The China Post - November 16, 2014 - In a rarity for a U.S. central bank chief, Federal Reserve Chair Janet Yellen met Friday with activist groups calling for a fairer economic recovery and a more transparent Fed.
About 20 representatives of community and labor organizations met with Yellen for an hour in the meeting room of the policy-setting Federal Open Market Committee, the activists said.
The groups were banded together as “Fed Up: The National Campaign for a Strong Economy,” lobbying Yellen and her team to orient Fed policy to boost employment and wages.
In addition to Yellen, Fed Vice Chairman Stanley Fischer and board members Lael Brainard and Jerome Powell participated in the meeting.
“We had a very good conversation,” said Ady Barkan, representing the Center for Popular Democracy.
The activists presented their views about conditions in the economy to the Fed officials and “they listened very carefully,” Barkan said.
Yellen “asked people questions about their personal experiences in the economy,” he added.
The coalition gave the Fed officials a list of six proposals to make the central bank more transparent and democratic.
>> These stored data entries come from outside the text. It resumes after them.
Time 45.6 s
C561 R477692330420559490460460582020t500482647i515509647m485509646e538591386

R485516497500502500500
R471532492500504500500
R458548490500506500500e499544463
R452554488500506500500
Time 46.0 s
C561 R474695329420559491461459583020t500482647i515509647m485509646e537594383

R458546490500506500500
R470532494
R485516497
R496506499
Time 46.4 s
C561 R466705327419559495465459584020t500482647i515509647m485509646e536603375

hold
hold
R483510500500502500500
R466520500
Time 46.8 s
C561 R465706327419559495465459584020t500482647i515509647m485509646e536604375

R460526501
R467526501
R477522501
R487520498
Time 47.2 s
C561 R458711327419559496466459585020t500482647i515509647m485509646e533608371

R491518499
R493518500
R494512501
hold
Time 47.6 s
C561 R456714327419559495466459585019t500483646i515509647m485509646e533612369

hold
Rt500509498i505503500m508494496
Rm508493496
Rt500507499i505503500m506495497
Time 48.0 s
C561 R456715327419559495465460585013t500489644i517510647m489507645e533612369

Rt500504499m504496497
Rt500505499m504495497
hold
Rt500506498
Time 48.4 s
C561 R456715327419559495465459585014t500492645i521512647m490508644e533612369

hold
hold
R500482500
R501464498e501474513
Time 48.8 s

“The economy is not working for the vast majority of people,” Barkan said.
“The Federal Reserve has huge influence over the number of people who have jobs, over our wages ... and yet we don't have discussion and engagement over what Fed policy should be.”
Wearing T-shirts emblazoned with “What recovery?” the activists criticized the Fed's isolation from the general public.
“Our wages are on a flat line for 30 years,” said Anthony Newby, director of Minnesota Neighborhoods Organizing for Change, which wants the Fed to give interest-free loans to cities so they can create jobs in infrastructure projects.
With two regional Fed bank presidents preparing to step down — Charles Plosser for the Philadelphia Fed and Richard Fisher at the Dallas Fed — the coalition is pressing for a transparent process for selecting their successors.
The Philadelphia Fed said on its website Friday that the executive search firm it hired has set up an email address to receive inquiries in the interest of helping the bank “in a broad search for its next president.”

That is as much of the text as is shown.